田川市議会が予算を増額修正

 福岡県田川市議会が、1438万円を増額する2010年度一般会計予算を修正し賛成多数で可決した。理由は少人数制学級を議会意思として前倒し導入するため。議会が予算を増額修正したことは初めて聞いた。



 田川市議会議員の佐々木まことさんのブログによると、35人以下学級の実現については、議会から要望があり教育長も早期に実施を求めてきたが市が消極的な姿勢で2010年度予算に盛り込んでいなかったことから修正したとしている。増額分は、35人以上の学級編成となっている小学校4校での臨時講師を各1名を雇用するための人件費。歳入は、財政調整基金からの繰入金をあてている。

 議会による予算への関与は、否決することが多く修正は少ない。

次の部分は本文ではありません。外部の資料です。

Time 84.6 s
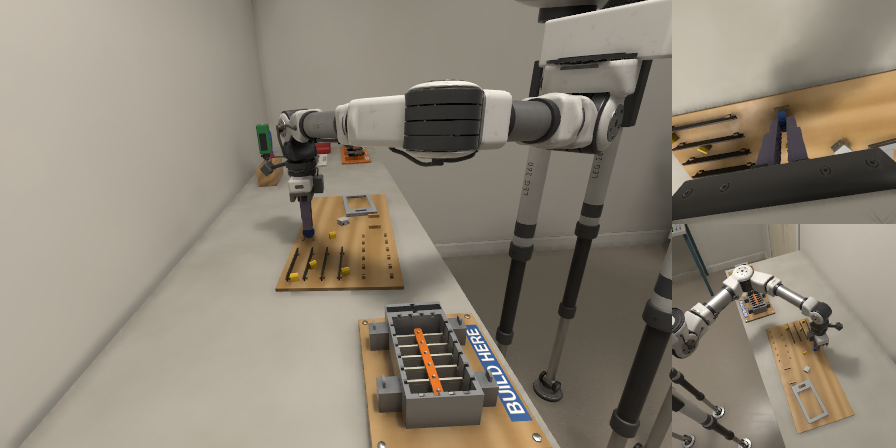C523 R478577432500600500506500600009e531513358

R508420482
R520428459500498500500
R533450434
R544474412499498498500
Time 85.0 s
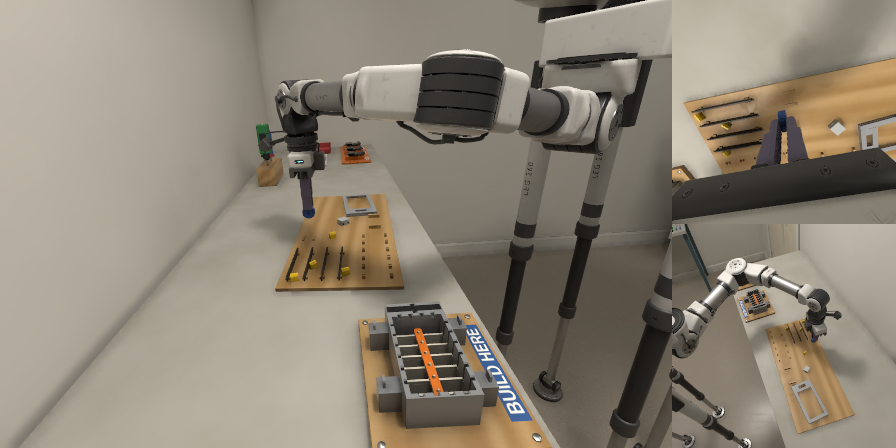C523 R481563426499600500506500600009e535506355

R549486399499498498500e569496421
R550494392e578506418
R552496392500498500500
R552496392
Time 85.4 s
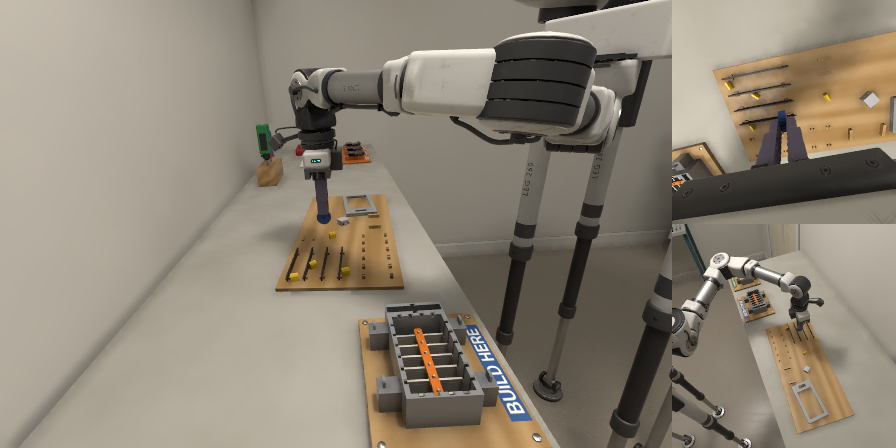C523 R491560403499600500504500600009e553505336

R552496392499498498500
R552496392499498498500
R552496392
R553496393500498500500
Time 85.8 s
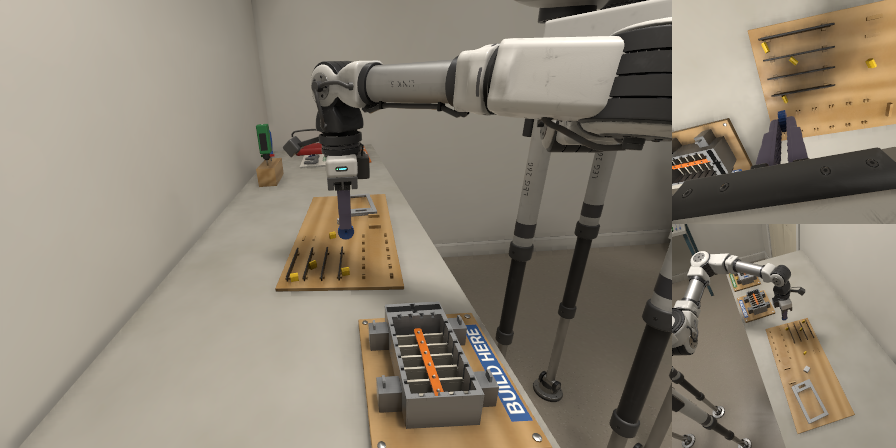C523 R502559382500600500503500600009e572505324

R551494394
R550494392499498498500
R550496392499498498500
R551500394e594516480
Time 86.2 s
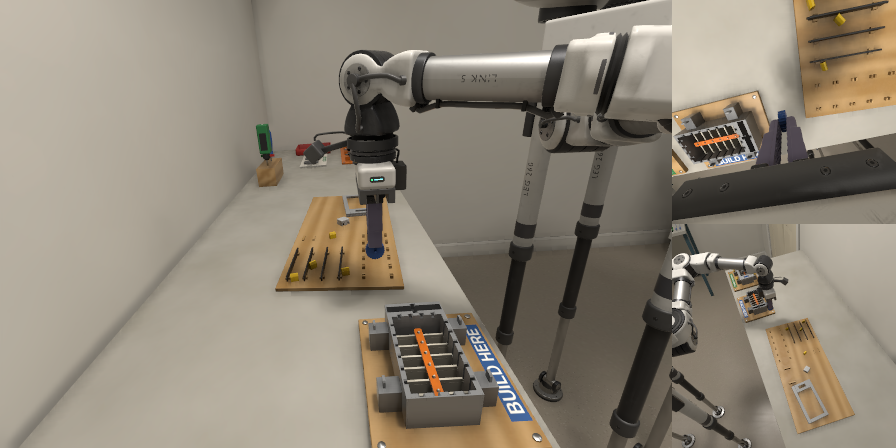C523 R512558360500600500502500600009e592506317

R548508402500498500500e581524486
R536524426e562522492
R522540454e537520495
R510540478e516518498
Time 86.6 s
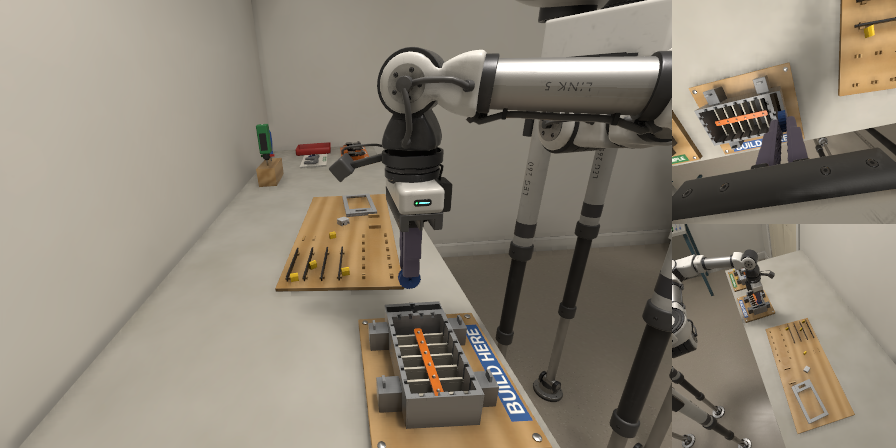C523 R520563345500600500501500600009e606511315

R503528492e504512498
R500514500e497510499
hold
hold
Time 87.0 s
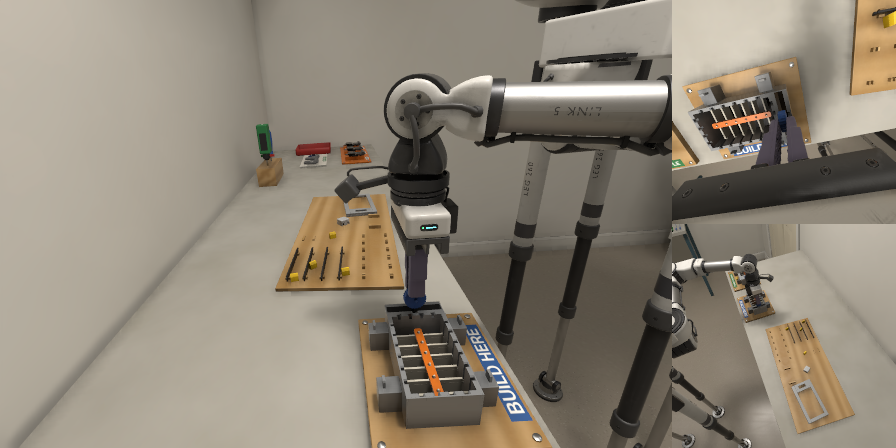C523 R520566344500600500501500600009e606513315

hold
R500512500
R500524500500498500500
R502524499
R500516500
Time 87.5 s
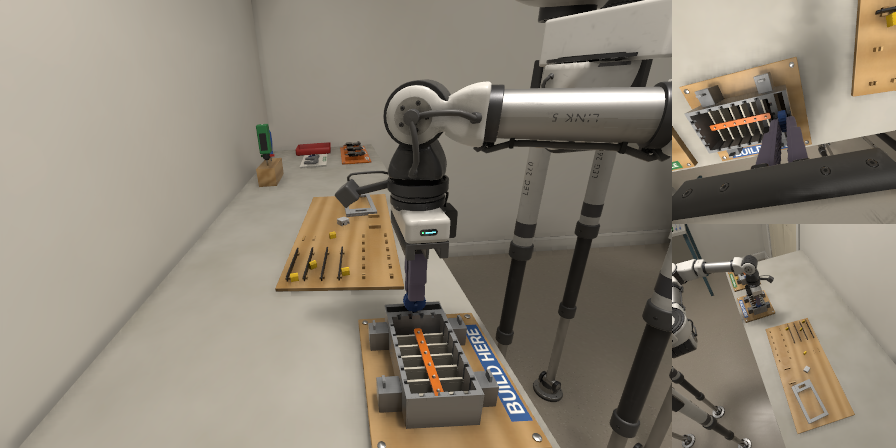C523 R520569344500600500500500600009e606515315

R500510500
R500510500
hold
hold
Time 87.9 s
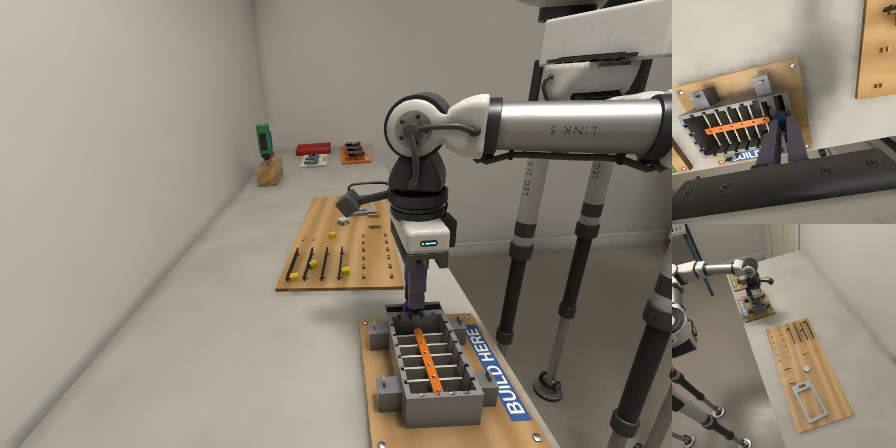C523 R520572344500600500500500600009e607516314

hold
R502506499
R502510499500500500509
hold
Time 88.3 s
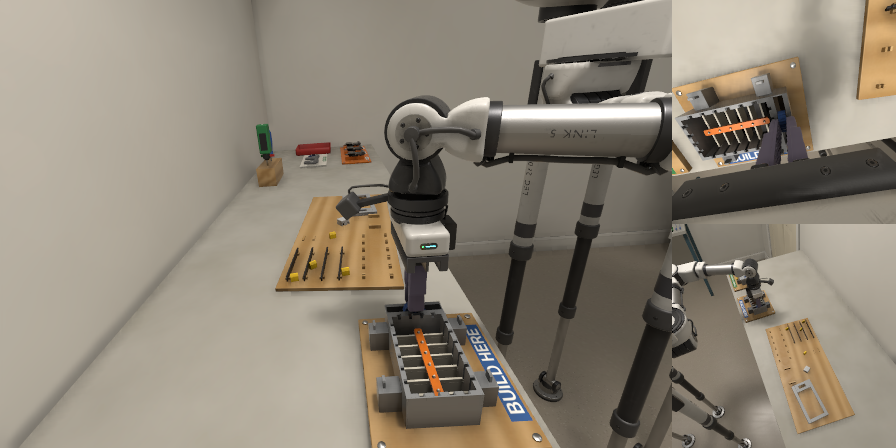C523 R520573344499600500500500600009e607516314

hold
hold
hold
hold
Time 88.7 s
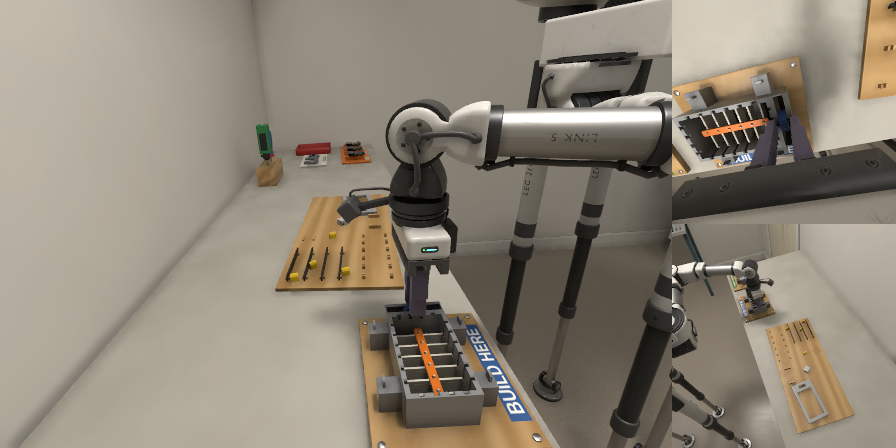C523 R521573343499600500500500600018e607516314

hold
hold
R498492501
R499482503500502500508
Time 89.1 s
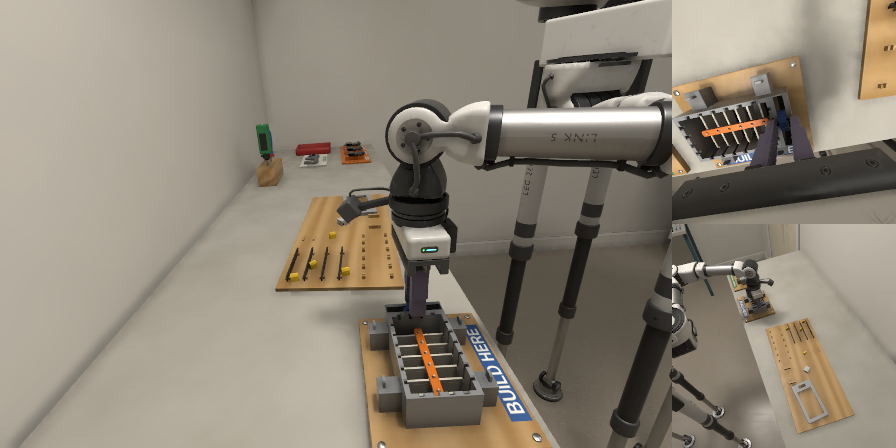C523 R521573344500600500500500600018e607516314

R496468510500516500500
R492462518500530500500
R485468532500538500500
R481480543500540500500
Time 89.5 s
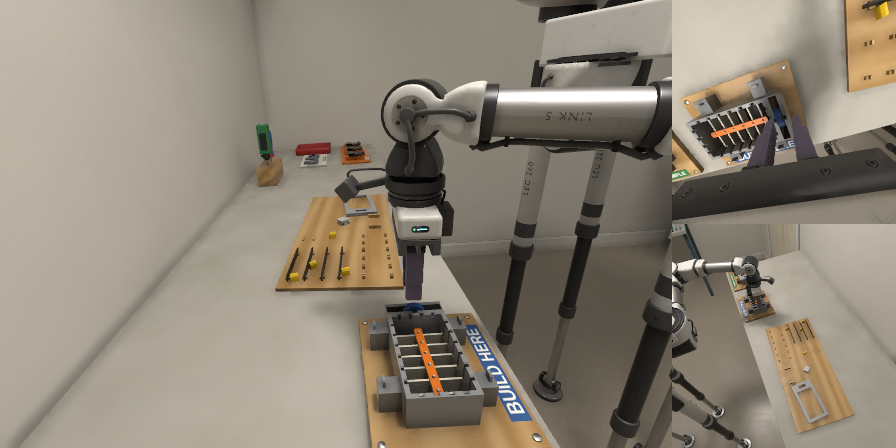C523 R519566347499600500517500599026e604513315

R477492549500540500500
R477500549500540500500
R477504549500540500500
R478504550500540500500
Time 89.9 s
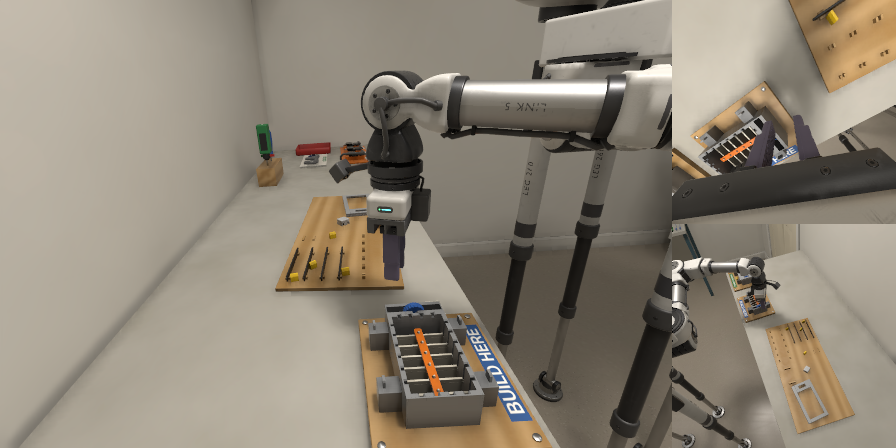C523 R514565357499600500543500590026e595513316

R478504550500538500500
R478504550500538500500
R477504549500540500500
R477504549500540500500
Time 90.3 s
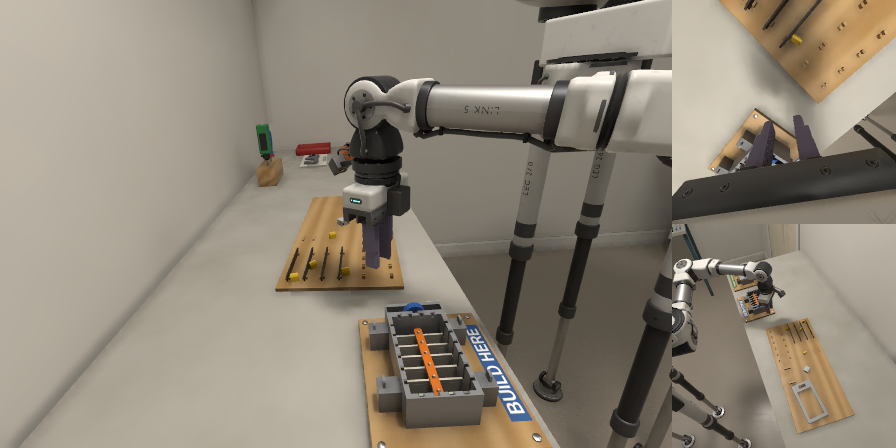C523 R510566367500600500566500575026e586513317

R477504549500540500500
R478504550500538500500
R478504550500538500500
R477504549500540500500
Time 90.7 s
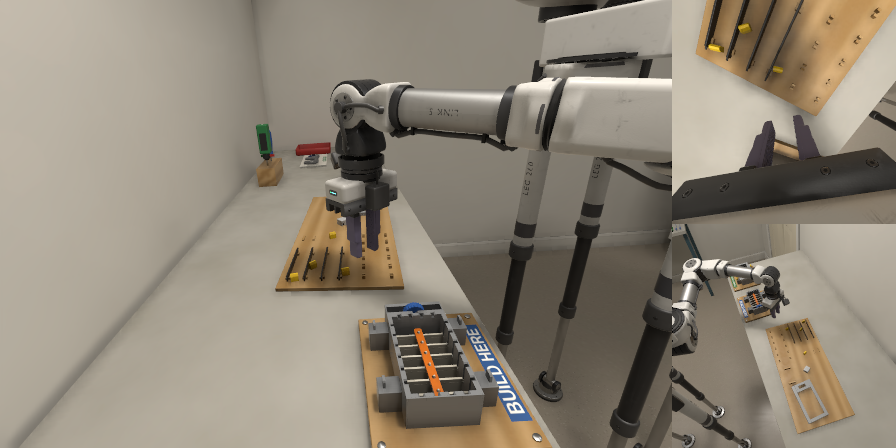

それも、予算の削除がほとんどで増額というのは聞いたことがなかった。予算の編成、提出権を議会が持たないため、できないと思い込んでいたのかもしれない。修正した法的な根拠は地方自治法第97条2項による「議会は、予算について、増額してこれを議決することを妨げない。但し、普通地方公共団体の長の予算の提出の権限を侵すことはできない」からだ。予算の提出を議会はできないが、提出された予算案に対して修正、組み換えができる。もともとも持っている権限だということだ。

 ひとたび人を雇用するとなれば、単年度ではなく長年に渡って必要な費用となる。田川市の財政まではよく分からないが、長期的な財政も見通して必要と議会が判断しての修正だと思う。二元代表制のひとつである議会は、執行部の追認機関でもなく“面倒”な機関でもないはすだ。このように必要、あるは不必要として議会が修正することは、議会がもともと持っている機能であり権限。政争の具ではなく市民のためと判断したのなら、活用することは議会の存在意義としても価値があると思った。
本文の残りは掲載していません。